Human-AI Collaboration and Explainability for 2D/3D Registration Quality Assurance
Sue Min Cho, Alexander Do, Russell H. Taylor, Mathias Unberath
TL;DR
This paper tackles quality assurance for 2D/3D registration in image-guided surgery by introducing a learning-based QA model augmented with Grad-CAM explainability and conformal prediction. It systematically compares AI-only, Human-only, and two human-AI collaboration modes (with and without explanations), finding that collaboration improves sensitivity, precision, and specificity while reducing workload, and that explanations boost user understanding. The work demonstrates that explainable AI can meaningfully support human oversight in safety-critical tasks, though gains from XAI over non-explainable collaboration are modest and depend on design.
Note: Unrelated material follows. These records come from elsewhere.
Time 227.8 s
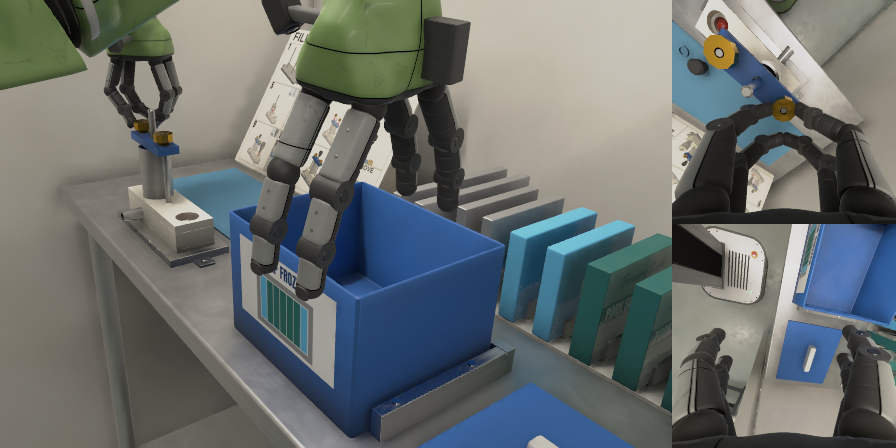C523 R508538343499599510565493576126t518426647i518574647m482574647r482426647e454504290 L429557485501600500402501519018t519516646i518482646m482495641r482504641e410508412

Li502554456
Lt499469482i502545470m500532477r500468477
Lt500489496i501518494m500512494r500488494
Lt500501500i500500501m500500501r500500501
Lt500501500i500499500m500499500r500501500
It lays a path for robust, human-centered QA in surgical navigation and suggests avenues for richer interaction, iterative explanations, and adaptive clinical thresholds. Overall, the study highlights how integrating interpretable AI with human judgment can enhance the reliability and efficiency of 2D/3D registration quality assurance in practice.
Abstract
Purpose: As surgery increasingly integrates advanced imaging, algorithms, and robotics to automate complex tasks, human judgment of system correctness remains a vital safeguard for patient safety. A critical example is 2D/3D registration, where small registration misalignments can lead to surgical errors. Current visualization strategies alone are insufficient to reliably enable humans to detect these misalignments, highlighting the need for enhanced decision-support tools. Methods: We propose the first artificial intelligence (AI) model tailored to 2D/3D registration quality assessment, augmented with explainable AI (XAI) mechanisms to clarify the model's predictions. Using both objective measures (e.g., accuracy, sensitivity, precision, specificity) and subjective evaluations (e.g., workload, trust, and understanding), we systematically compare decision-making across four conditions: AI-only, Human-only, Human+AI, and Human+XAI. Results: The AI-only condition achieved the highest accuracy, whereas collaborative paradigms (Human+AI and Human+XAI) improved sensitivity, precision, and specificity compared to standalone approaches. Participants experienced significantly lower workload in collaborative conditions relative to the Human-only condition. Moreover, participants reported a greater understanding of AI predictions in the Human+XAI condition than in Human+AI, although no significant differences were observed between the two collaborative paradigms in perceived trust or workload. Conclusion: Human-AI collaboration can enhance 2D/3D registration quality assurance, with explainability mechanisms improving user understanding. Future work should refine XAI designs to optimize decision-making performance and efficiency. Extending both the algorithmic design and human-XAI collaboration elements holds promise for more robust quality assurance of 2D/3D registration.